Subsequently, all the nodes send a link layer discovery protocol (LLDP) packet to inform the directly connected neighbors of their presence (Figure 8). The nodes send periodic LLDP packets with their identifier ID on all the interfaces. Each node that receives an LLDP packet responds with an LLDP packet. Each switch constructs the local topology table MIB, which contains all the directly connected neighbor nodes, using these messages. After this step, the switch sends the MIB table to the zone controller.
Upon receipt of the MIB tables from the switch, the controller constructs its MIB table. This table contains all the information of all the nodes that are related to the controller. It presents the virtual topology of the network. After this phase, the controller can install the routes and the forwarding rules on the switches because it knows all the routes to any switch on the network.
Unlike the traditional NDN network architecture, which does not have a topological control mechanism, our proposal allows the controller to have a global view of the topology, to control the network better in real time using regular packet exchanges.

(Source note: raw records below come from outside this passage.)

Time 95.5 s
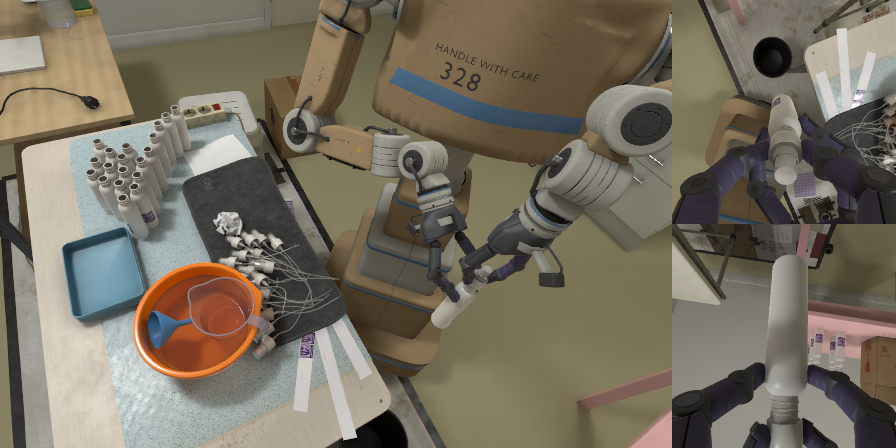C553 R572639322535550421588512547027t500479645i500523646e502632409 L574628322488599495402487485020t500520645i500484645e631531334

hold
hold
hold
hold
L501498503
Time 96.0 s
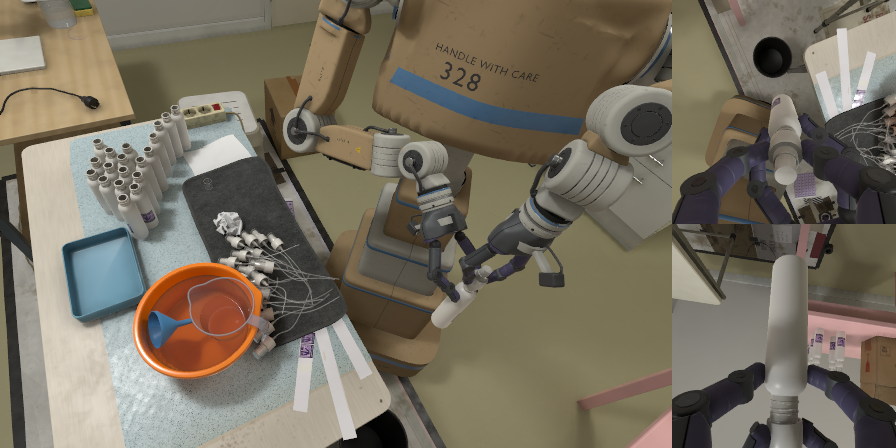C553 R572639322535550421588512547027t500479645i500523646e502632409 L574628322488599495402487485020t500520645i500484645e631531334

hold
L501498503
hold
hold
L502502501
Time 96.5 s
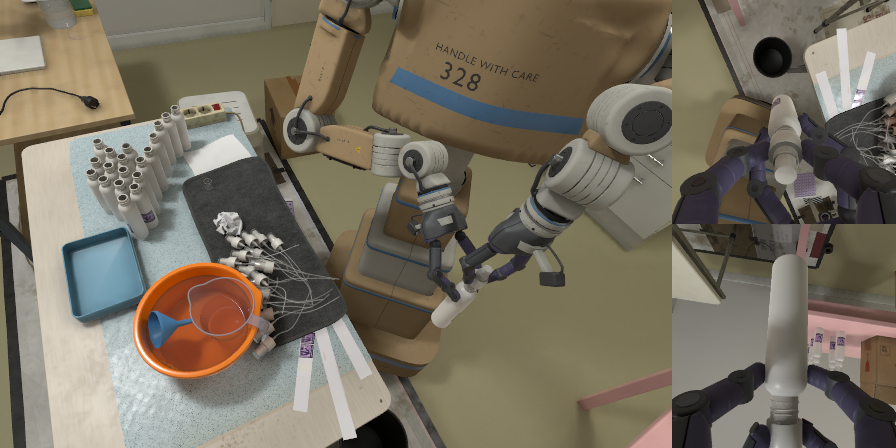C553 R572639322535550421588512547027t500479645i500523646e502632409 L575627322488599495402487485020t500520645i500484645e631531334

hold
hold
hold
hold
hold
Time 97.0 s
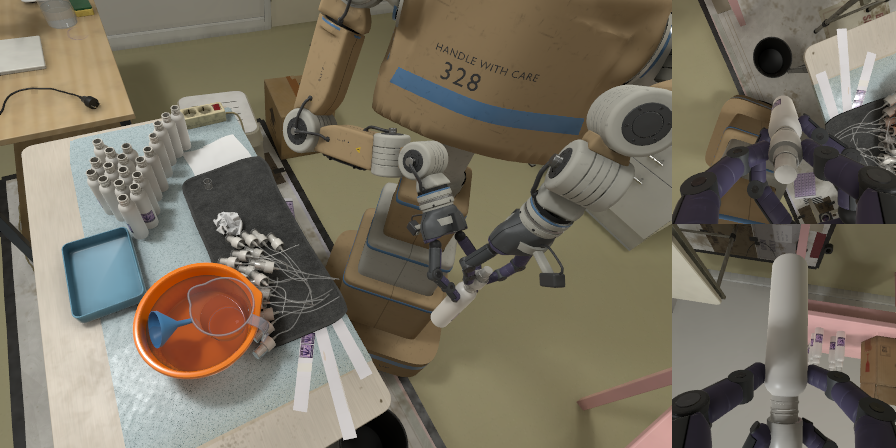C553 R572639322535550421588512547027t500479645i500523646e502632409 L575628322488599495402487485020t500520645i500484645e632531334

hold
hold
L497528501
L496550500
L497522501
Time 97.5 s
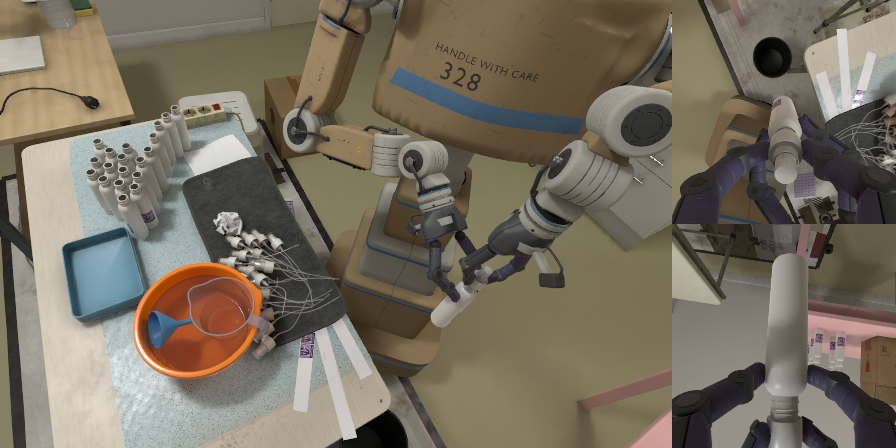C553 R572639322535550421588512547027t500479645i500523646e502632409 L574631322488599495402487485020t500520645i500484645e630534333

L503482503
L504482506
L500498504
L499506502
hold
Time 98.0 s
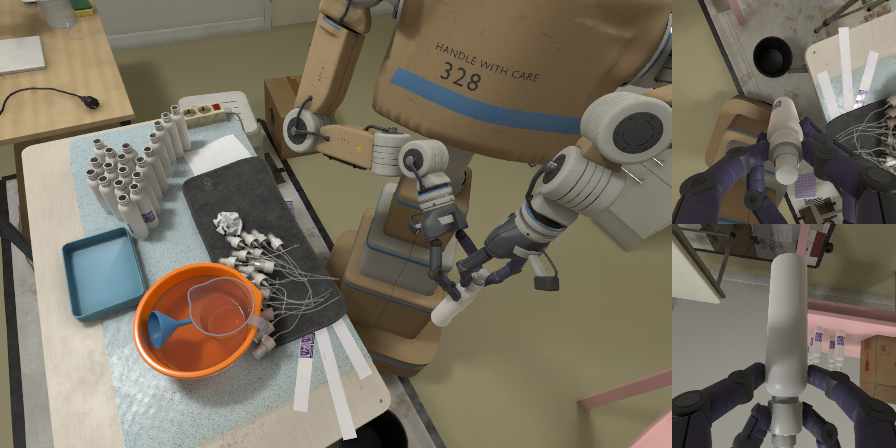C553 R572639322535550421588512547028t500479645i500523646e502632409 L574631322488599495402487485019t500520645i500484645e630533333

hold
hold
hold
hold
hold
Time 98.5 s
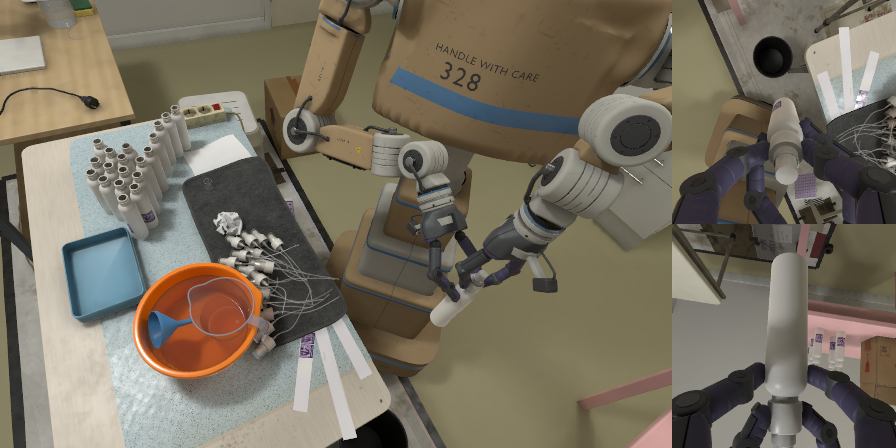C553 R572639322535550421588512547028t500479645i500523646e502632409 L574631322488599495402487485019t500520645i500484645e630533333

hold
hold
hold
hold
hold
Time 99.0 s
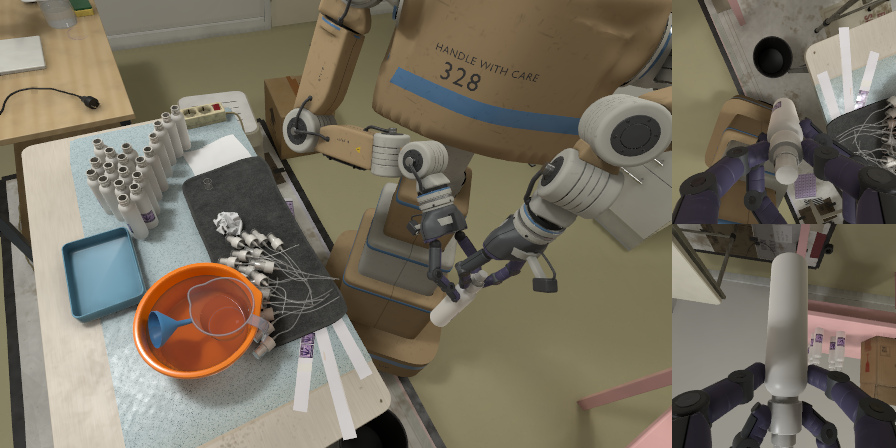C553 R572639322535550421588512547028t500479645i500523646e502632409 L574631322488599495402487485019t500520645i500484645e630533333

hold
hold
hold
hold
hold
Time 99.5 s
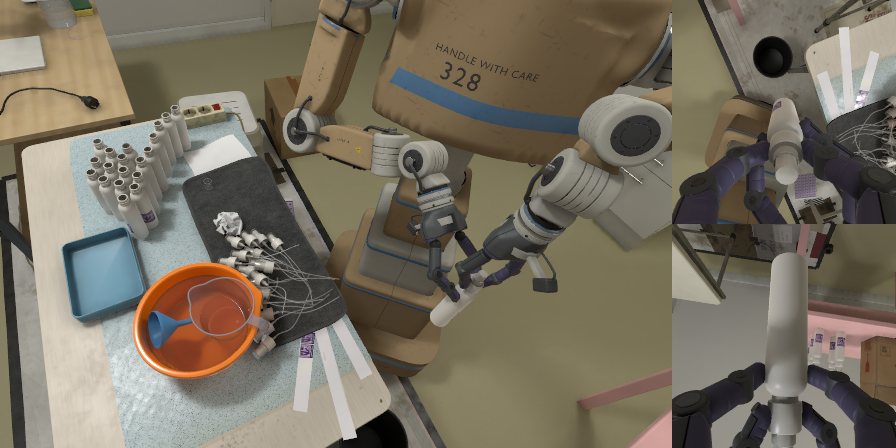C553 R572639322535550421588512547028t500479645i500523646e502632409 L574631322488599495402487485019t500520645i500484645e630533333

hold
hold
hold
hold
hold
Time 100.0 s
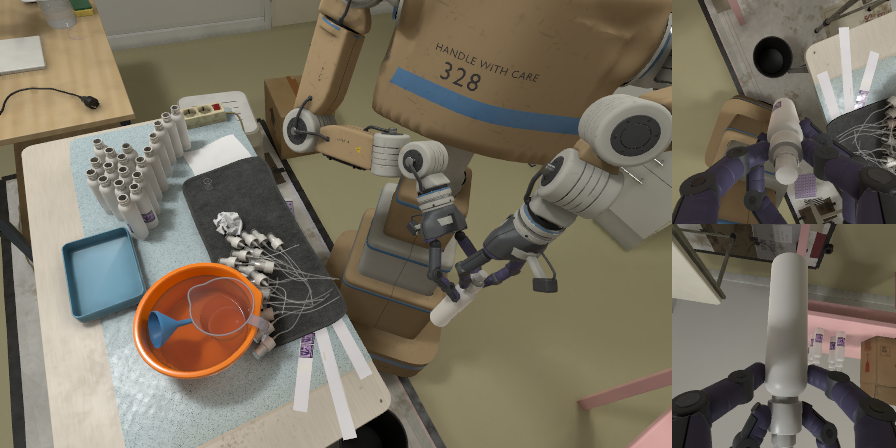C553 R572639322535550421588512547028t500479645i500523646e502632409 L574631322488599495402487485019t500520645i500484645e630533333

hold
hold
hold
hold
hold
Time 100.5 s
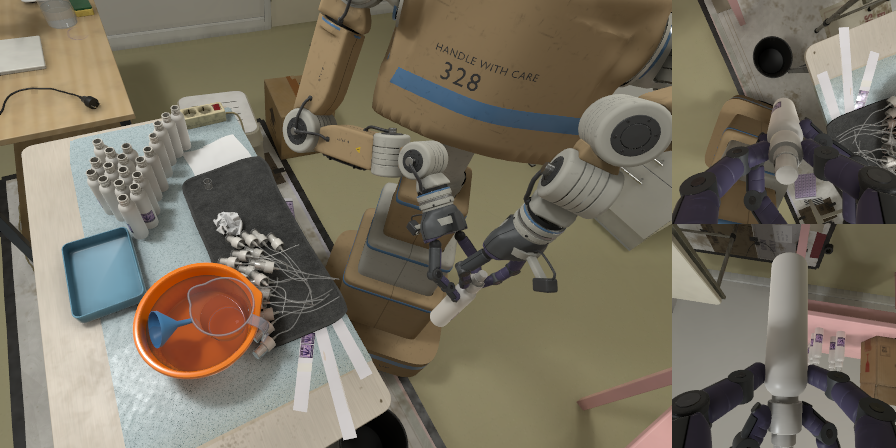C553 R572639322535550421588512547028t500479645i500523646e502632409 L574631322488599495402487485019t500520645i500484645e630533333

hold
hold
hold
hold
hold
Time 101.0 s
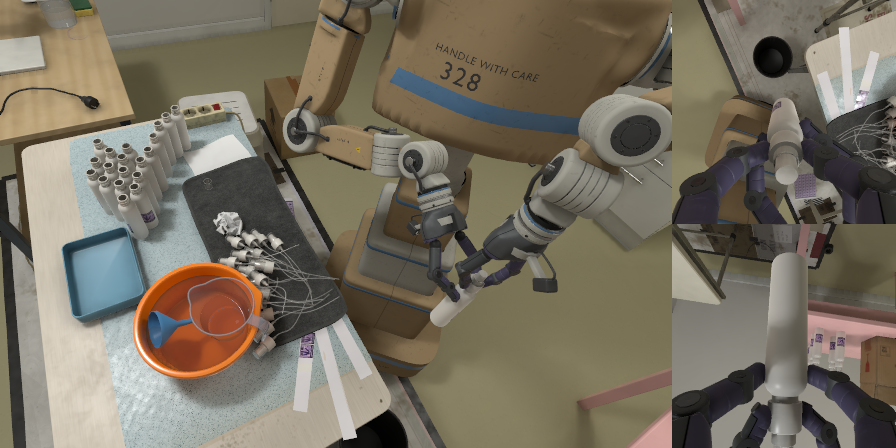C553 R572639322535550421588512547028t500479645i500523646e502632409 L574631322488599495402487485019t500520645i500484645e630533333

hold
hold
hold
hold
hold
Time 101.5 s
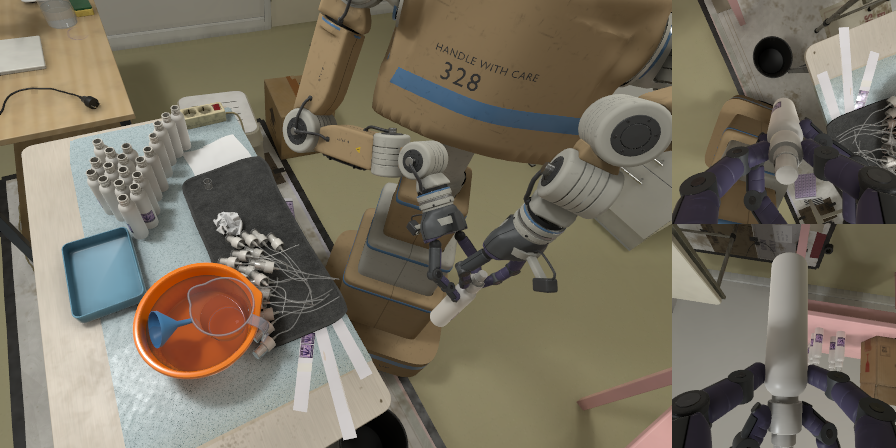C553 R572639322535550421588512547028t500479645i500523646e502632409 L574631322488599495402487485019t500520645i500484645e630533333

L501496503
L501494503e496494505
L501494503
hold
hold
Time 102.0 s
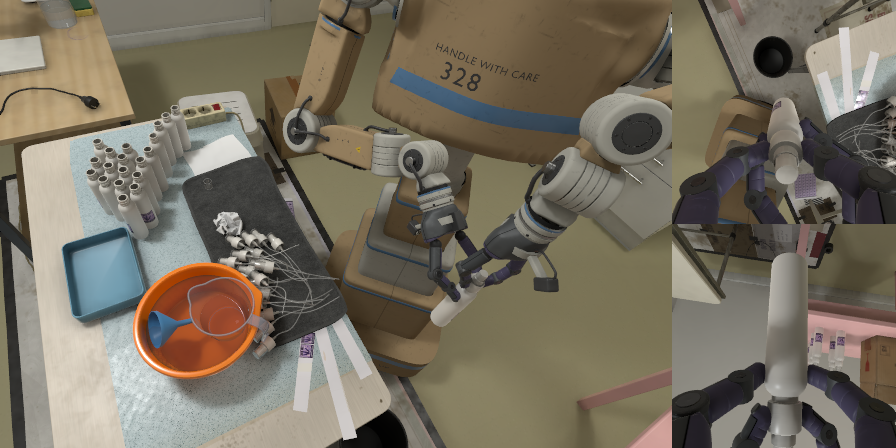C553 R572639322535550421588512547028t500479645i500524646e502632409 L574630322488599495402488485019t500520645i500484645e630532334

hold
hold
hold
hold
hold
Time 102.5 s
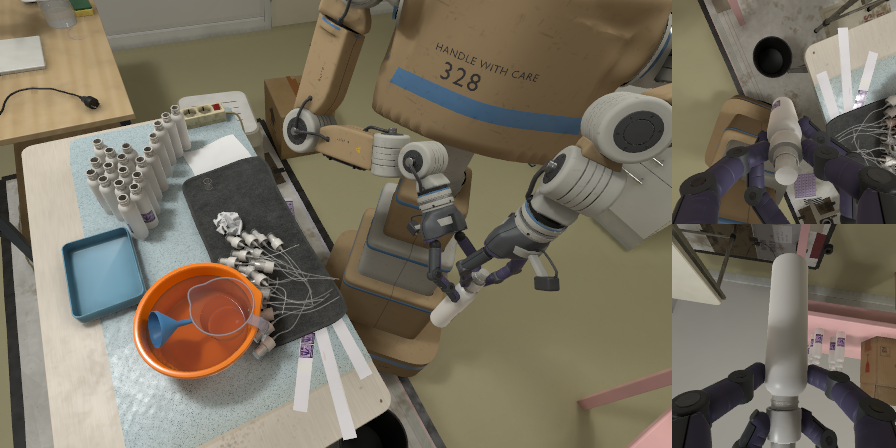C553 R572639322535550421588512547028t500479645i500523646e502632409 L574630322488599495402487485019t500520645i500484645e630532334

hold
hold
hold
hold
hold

5.4. NDN–SDN Data Management

When a node publishes new unregistered named data, it sends an “AddPrefix” packet to indicate the intent to register the prefix (Figure 9). When the switch receives this packet, the switch sends it to the controller. When the controller receives this prefix name, it constructs the data information base (DIB) table, representing the virtual topology of the data distribution in the network.

5.5. NDN–SDN Forwarding Management

Based on the information available in both the DIB and MIB tables, the NDN–SDN controller constructs the forwarding information base (FIB). This table represents all the data available in this network zone and the path to follow to retrieve it. If a switch wants to retrieve a data packet, it sends an interest message to the zone controller; the controller looks for the prefix in the FIB table; if the interest exists, the controller returns a data packet that contains the path to retrieve these data.

5.6. NDN–SDN: Detecting Failures

We use the link layer discovery protocol (LLDP) to detect failures in the network topology. The NDN–SDN switch sends LLDP packets to adjacent switches. Suppose the switch does not receive an LLDP from the adjacent switch for a fixed period. In that case, NDN–SDN continues to send LLDP packets to detect this link’s recovery, but at a relatively long interval, to avoid a high message overload during a long outage duration. If there is no response, the switch determines that a link failure has occurred. The switch informs the controller. The controller then updates the FIB table.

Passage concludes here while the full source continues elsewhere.